Atossa's stock price was trading at 81 cents per share as of Tuesday morning, down from more than $3 per share a year ago. Atossa didn't immediately respond to a request for comment on the potential delisting from the Nasdaq.

According to the filing, Atossa can get more time to regain compliance if it meets all the other Nasdaq continued and initial listing rules. Other continued listing rules for the Nasdaq include having at least 300 public holders and having a market value of publicly held shares of at least $1 million.

Atossa would also have to provide written notice of how it plans to get its stock price back to at least $1 per share to qualify for the additional time. One option, the filing notes, is a reverse stock split, a way for companies to raise their stock prices by consolidating shares, making for fewer total shares that are more valuable.

Atossa was founded in 2009 and went public in 2012. The company is developing treatments for both Covid-19 and breast cancer, and the treatments are undergoing clinical trials. Steven Quay has been the company's president and CEO since its founding.

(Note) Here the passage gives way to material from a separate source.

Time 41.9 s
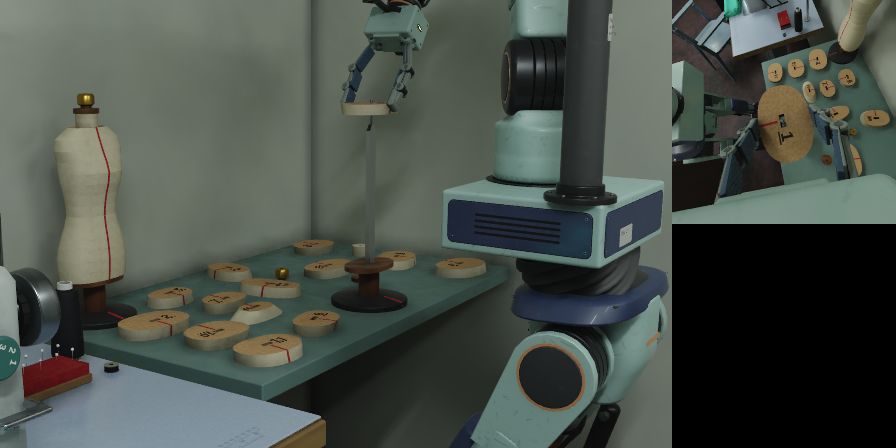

According to a July regulatory filing, Atossa paid $3 million for the exclusive rights to negotiate with an unnamed company that is developing CAR T-cell therapies, immune cells that are grown in a lab and used as a cancer treatment. Atossa has until Nov. 1 to negotiate the acquisition, according to the filing. Kyle Guse, Atossa's chief financial officer, previously said the potential acquisition was a way for Atossa to broaden its pipeline.

"We view immunotherapy, including CAR T-cell therapy, as an area that could have a lot of appeal to our investors," Guse told the Business Journal in July. "We do have a fair amount of cash on our balance sheet, which will help support an acquisition, either this one or another one. It fits in nicely with our broader strategy."